The paper also does not address integration with existing agent frameworks. Passant operates at the SQL layer, which means it needs to sit between the agent’s query generator and the database. How that insertion point works with frameworks like LangChain, CrewAI, or custom tool-use pipelines is an engineering question the paper leaves open.

The policy language itself raises questions about expressiveness and performance. The brief describes it as using “aggregate predicates over provenance monomials,” which is formally rigorous but may not cover every real-world data-governance rule. Regulations like GDPR or HIPAA impose constraints on data retention, purpose limitation, and cross-border transfer that go beyond what a query-level provenance model can capture. The authors do not claim otherwise, but the gap between “data flow control” and “regulatory compliance” is worth stating plainly.

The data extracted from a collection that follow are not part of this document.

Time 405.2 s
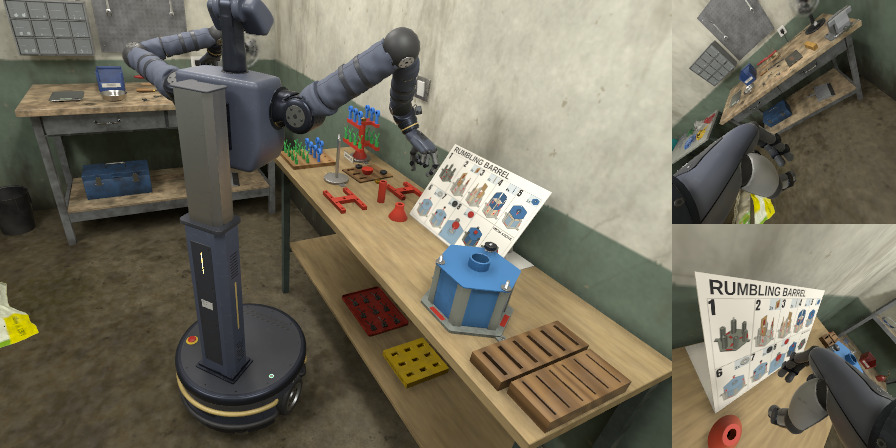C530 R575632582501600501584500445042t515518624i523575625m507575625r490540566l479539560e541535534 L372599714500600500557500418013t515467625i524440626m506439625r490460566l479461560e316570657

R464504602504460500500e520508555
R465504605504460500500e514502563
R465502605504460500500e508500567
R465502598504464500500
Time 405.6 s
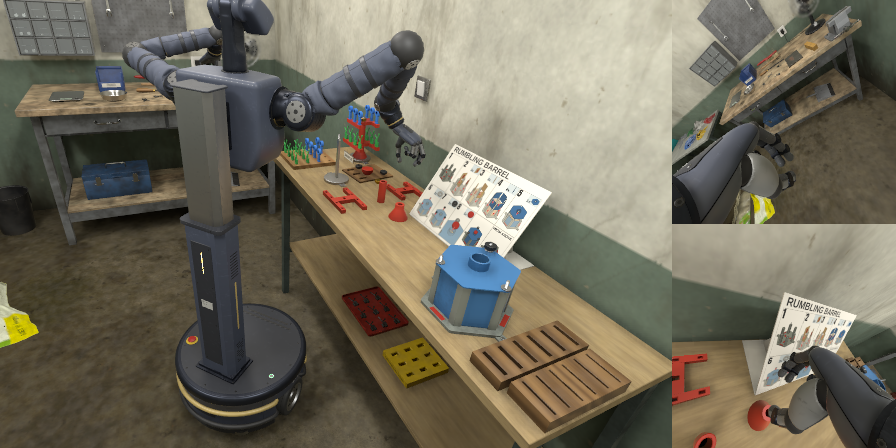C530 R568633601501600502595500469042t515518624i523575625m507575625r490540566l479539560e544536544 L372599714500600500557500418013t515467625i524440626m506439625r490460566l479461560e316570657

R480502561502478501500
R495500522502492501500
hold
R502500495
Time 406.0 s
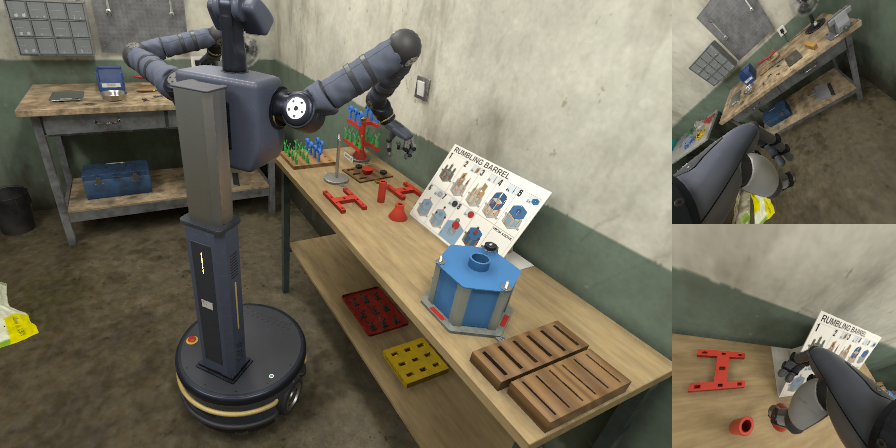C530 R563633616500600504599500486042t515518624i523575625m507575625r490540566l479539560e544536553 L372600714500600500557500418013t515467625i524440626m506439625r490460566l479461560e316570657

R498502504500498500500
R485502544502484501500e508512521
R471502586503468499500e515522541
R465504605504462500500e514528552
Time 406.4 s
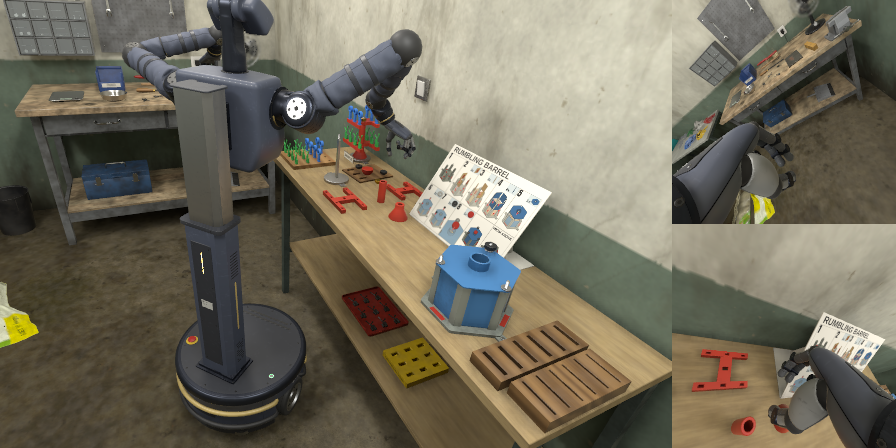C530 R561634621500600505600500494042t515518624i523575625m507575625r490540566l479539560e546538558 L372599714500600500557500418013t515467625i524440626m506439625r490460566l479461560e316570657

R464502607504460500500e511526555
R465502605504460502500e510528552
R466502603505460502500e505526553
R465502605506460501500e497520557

AIPapers.ai categorized the paper under “AI Safety” with tags including Data Flow Control, DFC, AI agents, data safety, and policy enforcement. That categorization is accurate but incomplete. DFC is a database-systems contribution with safety implications, not a safety framework that happens to use databases. The distinction matters for practitioners evaluating where it fits in their architecture: this is infrastructure you add to your data layer, not a model you fine-tune or a prompt you append.

The paper is new enough that deep independent analysis is scarce. The formalization is sound within its stated scope. The open questions, specifically policy authoring, non-SQL output channels, and integration with agent frameworks, are the ones that will determine whether DFC becomes a standard layer in agent deployments or remains an interesting research result with narrow adoption. The code is open source, which lowers the barrier to finding out.

Frequently Asked Questions

How does DFC differ from row-level security or column masking?

Row-level security filters which rows a given role can see, and column masking hides specific fields, but neither can prevent two permitted columns from appearing in the same result set. DFC enforces combination-level constraints on the query’s logical plan, such as requiring that diagnosis codes and billing addresses never co-occur in output. Standard RLS implementations in PostgreSQL and SQL Server have no mechanism for this kind of cross-column flow rule.

Can Passant prevent an agent from describing sensitive query results in a chat response?

No. Passant rewrites SQL before it reaches the database, so the returned result set satisfies data-flow policies. Once results are in the agent’s memory, nothing stops the model from summarizing or relaying them through chat, API calls, or file writes. The post-query output channel is outside DFC’s scope and requires a separate redaction or content-filtering layer.

What does a team need to change in an existing agent pipeline to add DFC?

Insert Passant between the agent’s SQL-generation step and the database connection, then author declarative policies specifying which data combinations are restricted for the target schema. Because the rewriting targets the logical plan, the same policy definition can apply across DuckDB, Umbra, PostgreSQL, DataFusion, and SQL Server without engine-specific rewrites. The ongoing cost is policy maintenance as schemas and regulations evolve.

What regulatory requirements does query-level data flow control not cover?

GDPR imposes obligations on retention periods, purpose limitation, and cross-border transfer that are lifecycle and context constraints, not query-time flow rules. A provenance-monomial model can block a specific join from combining restricted tables, but demonstrating full regulatory compliance still requires audit trails, data-retention automation, and governance processes that operate outside the query layer.